The Data Mapping dialog of Approve Vacation Request shows the mapping between the process variables and the task inputs and outputs. Remember, with Decision tasks, the task inputs and outputs are determined already, as the input and output parameters of the decision service. In the Input Mapping below, the task inputs are shown in the Mapping section, labeled Inner data inputs. The process variables with data input associations are listed at the top, under Context. The Mapping expression is a FEEL expression of those process variables. In this case, it is very simple, the identity mapping, but that is not always the case.

In the Output Mapping below, the task outputs are shown in the Context section, and the process variables in the first column of the Mapping section. The Output Mapping is also quite simple, except note that the task output Vacation Approval is mapped to two different process variables, Approval and Approval out. That is because a process data output cannot be the source of an incoming data association to another task, so sometimes you have to duplicate the process variable.

Not all data mappings are so simple. Let's look at the Service task Insert Trade in the process model Execute Trade, below.

Insert Trade is bound to the OData operation Create trades, which inserts a database record. Its Operation Library entry specifies the task input parameter trade, type NS.trade, shown below.

Actually, because the ID value is generated by the database, we need to exclude it from the Input Mapping. Also, the process variable trade uses a FEEL date and time value for Timestamp instead of the Unix timestamp used in NS.trade.
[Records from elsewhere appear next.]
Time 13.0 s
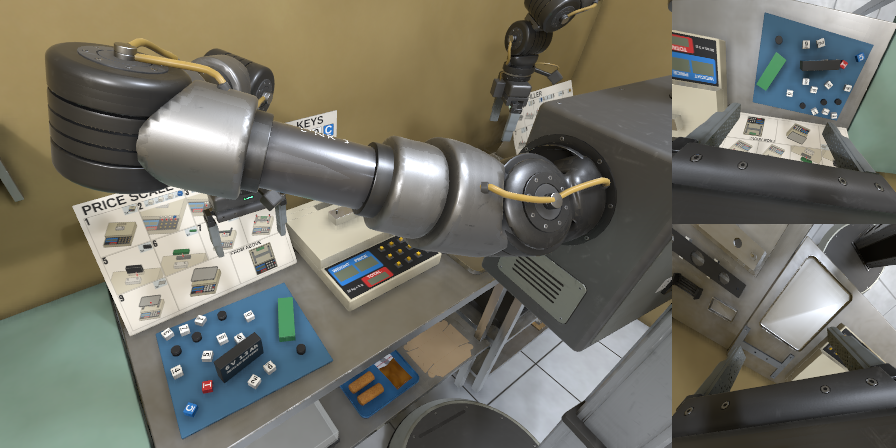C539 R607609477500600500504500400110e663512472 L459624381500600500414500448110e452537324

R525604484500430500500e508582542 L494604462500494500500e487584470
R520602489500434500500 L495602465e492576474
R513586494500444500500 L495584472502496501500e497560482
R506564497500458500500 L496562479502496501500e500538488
We can accommodate these details by using a context in the Input Mapping instead of a simple literal expression. It looks like this:

The context allows each component of the task input trade to be mapped individually from the process variables trade and Quote (which provides the price at the time of trade execution). As we saw with the Decision task, the Context section lists the available process variables, and the first column of the Mapping section lists the task inputs. Note also that the Price mapping uses the conditional boxed expression for if..then..else, new in DMN 1.4, designed to make complex literal expressions more business-friendly.
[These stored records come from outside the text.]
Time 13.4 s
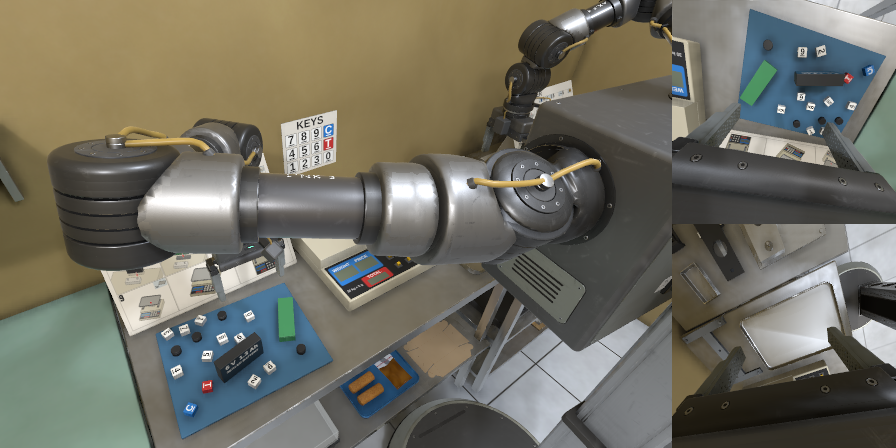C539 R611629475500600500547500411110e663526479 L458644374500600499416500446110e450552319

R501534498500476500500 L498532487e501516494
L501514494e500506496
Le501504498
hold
Finally, let's look at the Script task in this process, Validate Trade Value. Script and User tasks differ from the other task types in that the modeler actually defines the task inputs and outputs in the Data Mapping. On the Trisotech platform, a Script task has a single task output with a value determined by a single FEEL literal expression. As you can see in the process diagram, the process variables with incoming data associations to Validate Trade Value are trade, Quote, and portfolio, and the task output is passed to the variable Error list. This task checks to see if the value of a Buy trade exceeds the portfolio Cash balance or the number of shares in a Sell trade exceeds the portfolio share holdings.

In the Script task Input Mapping, the modeler defines the names and types of the task inputs in the first column of the Mapping section. The mapping to those task inputs here are more complex literal expressions. The script literal expression references those task inputs, not the process variables. User tasks work the same way, except they are not limited to a single task output.
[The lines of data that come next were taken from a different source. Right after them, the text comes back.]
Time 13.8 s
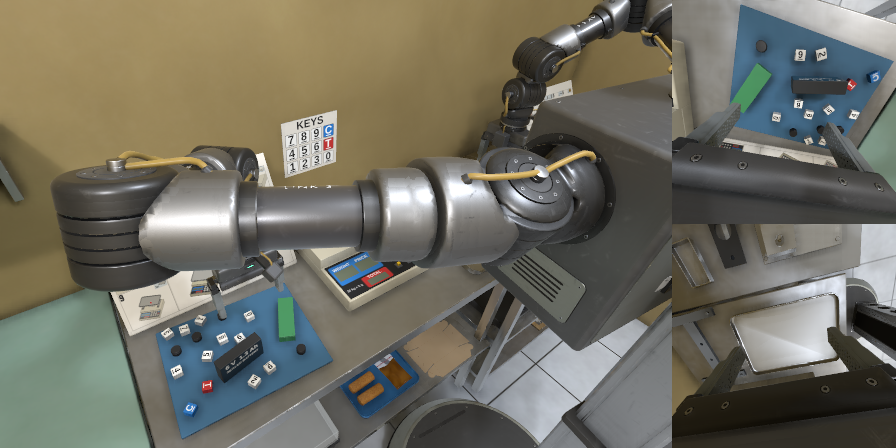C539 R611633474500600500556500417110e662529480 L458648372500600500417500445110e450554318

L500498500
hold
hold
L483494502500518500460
Hopefully you see now how data flow turns a non-executable process into an executable one. The triggering API call populates one or more process data inputs, from which data is passed via Input Mapping to task inputs. The resulting task outputs are mapped to other process variables (data objects), and so forth, until the API response is returned from the process data output. On the Trisotech platform, none of this requires programming. It's just a matter of drawing the data associations and filling in the Data Mapping tables using FEEL.